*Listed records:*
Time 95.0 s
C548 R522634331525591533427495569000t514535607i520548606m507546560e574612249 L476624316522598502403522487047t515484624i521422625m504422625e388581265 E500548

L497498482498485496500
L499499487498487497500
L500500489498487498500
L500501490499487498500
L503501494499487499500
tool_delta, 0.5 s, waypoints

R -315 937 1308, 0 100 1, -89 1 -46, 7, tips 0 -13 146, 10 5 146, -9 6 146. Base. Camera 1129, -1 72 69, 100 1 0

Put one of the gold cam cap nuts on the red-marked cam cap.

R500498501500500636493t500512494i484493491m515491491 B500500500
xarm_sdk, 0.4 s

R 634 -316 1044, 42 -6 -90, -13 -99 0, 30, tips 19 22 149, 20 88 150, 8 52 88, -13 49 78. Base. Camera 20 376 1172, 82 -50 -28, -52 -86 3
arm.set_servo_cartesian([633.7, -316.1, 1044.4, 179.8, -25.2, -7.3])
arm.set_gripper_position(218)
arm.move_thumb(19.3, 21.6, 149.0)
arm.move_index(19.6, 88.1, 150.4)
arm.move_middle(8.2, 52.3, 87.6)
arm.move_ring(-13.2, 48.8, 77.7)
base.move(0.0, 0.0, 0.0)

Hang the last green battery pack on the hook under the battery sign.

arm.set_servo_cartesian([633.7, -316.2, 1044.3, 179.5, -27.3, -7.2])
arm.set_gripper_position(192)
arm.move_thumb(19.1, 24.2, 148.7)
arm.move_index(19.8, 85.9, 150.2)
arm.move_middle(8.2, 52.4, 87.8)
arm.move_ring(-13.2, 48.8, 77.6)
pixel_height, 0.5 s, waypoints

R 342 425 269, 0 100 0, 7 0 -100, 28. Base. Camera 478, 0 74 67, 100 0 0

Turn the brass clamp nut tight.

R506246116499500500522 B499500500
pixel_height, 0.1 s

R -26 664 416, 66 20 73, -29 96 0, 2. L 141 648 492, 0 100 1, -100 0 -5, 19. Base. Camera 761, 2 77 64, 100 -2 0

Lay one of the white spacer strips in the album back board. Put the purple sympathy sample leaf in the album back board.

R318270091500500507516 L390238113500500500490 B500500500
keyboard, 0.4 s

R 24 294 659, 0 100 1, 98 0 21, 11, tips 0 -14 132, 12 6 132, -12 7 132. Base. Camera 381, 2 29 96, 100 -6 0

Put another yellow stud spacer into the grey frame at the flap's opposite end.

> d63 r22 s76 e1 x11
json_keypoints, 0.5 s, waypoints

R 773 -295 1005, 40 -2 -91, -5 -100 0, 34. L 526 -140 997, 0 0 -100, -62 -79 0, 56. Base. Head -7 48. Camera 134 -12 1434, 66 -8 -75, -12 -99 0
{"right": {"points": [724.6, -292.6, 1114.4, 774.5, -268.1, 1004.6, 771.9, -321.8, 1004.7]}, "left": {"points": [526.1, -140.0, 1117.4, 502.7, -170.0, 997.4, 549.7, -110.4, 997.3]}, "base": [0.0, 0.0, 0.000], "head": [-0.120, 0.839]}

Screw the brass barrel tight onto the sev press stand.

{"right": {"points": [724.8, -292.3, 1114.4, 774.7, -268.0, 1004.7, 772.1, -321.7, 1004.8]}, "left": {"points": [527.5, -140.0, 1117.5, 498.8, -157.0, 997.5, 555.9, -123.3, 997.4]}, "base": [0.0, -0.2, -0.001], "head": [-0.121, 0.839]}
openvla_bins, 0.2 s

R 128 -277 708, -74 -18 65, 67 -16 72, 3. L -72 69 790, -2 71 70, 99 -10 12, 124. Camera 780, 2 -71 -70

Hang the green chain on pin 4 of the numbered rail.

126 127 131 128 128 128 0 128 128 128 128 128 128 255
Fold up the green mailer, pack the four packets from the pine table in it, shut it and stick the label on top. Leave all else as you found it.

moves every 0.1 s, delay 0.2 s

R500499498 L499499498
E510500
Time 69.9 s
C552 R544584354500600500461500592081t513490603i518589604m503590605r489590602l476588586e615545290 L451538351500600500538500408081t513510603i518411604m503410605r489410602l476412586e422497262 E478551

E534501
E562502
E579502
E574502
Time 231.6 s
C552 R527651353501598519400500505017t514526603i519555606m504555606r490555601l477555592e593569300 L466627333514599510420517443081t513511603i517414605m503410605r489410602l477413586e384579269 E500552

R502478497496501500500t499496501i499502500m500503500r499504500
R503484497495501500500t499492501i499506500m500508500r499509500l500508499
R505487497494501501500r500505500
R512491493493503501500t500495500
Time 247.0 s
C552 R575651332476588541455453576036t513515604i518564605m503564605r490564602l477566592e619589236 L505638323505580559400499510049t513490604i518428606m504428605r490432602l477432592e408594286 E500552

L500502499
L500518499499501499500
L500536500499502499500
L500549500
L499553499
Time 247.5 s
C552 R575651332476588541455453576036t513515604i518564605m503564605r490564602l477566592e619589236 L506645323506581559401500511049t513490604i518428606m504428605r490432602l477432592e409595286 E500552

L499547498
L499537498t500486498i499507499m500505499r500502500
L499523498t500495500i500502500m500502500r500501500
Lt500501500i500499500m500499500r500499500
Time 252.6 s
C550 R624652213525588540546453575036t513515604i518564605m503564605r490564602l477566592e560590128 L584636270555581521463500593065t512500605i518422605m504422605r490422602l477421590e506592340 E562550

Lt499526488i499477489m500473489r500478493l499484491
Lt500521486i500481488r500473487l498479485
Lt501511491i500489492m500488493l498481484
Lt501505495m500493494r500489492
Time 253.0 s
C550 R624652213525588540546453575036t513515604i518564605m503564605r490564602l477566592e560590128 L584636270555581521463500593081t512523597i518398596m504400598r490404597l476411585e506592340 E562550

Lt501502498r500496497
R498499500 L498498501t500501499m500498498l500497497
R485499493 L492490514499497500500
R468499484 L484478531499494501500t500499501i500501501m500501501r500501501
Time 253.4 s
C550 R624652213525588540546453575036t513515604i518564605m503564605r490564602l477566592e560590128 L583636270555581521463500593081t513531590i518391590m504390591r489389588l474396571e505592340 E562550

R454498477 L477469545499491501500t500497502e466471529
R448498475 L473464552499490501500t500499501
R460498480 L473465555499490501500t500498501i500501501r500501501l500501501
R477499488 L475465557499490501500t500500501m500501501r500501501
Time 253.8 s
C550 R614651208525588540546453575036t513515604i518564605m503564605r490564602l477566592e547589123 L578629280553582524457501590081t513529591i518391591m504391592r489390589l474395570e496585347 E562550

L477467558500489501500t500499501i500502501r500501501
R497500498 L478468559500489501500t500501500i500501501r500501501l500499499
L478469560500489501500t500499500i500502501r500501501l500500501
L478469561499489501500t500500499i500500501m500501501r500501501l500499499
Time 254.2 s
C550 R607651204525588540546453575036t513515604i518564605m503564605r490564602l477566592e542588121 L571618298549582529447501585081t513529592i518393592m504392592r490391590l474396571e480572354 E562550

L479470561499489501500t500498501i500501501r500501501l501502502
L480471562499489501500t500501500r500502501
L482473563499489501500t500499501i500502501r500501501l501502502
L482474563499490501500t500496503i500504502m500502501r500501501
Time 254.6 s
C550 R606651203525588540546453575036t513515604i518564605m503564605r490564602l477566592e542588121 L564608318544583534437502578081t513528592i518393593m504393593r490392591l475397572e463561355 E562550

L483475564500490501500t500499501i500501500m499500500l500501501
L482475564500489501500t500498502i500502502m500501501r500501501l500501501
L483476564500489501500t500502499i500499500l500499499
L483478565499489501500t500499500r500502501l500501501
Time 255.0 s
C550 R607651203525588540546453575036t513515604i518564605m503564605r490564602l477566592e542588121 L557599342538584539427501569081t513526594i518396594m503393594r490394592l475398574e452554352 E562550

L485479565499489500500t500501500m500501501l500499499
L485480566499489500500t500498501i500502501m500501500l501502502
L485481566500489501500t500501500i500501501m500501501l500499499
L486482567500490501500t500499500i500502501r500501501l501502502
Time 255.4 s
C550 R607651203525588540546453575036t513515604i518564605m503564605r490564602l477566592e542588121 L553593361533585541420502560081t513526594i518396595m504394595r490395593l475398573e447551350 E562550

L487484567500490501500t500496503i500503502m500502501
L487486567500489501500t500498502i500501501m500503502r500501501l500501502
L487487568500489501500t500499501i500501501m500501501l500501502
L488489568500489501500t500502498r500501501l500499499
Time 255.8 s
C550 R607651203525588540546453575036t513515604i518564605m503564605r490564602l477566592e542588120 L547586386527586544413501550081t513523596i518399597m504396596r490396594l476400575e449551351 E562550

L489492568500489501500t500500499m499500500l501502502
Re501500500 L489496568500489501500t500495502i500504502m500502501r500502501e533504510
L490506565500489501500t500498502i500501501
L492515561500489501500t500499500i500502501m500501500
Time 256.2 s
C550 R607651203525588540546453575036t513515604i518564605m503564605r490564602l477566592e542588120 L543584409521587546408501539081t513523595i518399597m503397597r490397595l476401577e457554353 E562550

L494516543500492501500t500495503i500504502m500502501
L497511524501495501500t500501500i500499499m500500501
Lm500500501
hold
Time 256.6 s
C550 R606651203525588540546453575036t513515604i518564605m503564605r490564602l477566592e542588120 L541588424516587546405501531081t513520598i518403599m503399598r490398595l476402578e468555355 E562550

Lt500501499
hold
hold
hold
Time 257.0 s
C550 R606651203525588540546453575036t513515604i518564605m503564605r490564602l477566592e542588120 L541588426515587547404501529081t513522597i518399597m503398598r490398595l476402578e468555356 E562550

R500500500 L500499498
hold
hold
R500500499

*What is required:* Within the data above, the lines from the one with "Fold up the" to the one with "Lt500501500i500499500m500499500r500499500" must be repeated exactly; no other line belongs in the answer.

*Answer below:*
Fold up the green mailer, pack the four packets from the pine table in it, shut it and stick the label on top. Leave all else as you found it.

moves every 0.1 s, delay 0.2 s

R500499498 L499499498
E510500
Time 69.9 s
C552 R544584354500600500461500592081t513490603i518589604m503590605r489590602l476588586e615545290 L451538351500600500538500408081t513510603i518411604m503410605r489410602l476412586e422497262 E478551

E534501
E562502
E579502
E574502
Time 231.6 s
C552 R527651353501598519400500505017t514526603i519555606m504555606r490555601l477555592e593569300 L466627333514599510420517443081t513511603i517414605m503410605r489410602l477413586e384579269 E500552

R502478497496501500500t499496501i499502500m500503500r499504500
R503484497495501500500t499492501i499506500m500508500r499509500l500508499
R505487497494501501500r500505500
R512491493493503501500t500495500
Time 247.0 s
C552 R575651332476588541455453576036t513515604i518564605m503564605r490564602l477566592e619589236 L505638323505580559400499510049t513490604i518428606m504428605r490432602l477432592e408594286 E500552

L500502499
L500518499499501499500
L500536500499502499500
L500549500
L499553499
Time 247.5 s
C552 R575651332476588541455453576036t513515604i518564605m503564605r490564602l477566592e619589236 L506645323506581559401500511049t513490604i518428606m504428605r490432602l477432592e409595286 E500552

L499547498
L499537498t500486498i499507499m500505499r500502500
L499523498t500495500i500502500m500502500r500501500
Lt500501500i500499500m500499500r500499500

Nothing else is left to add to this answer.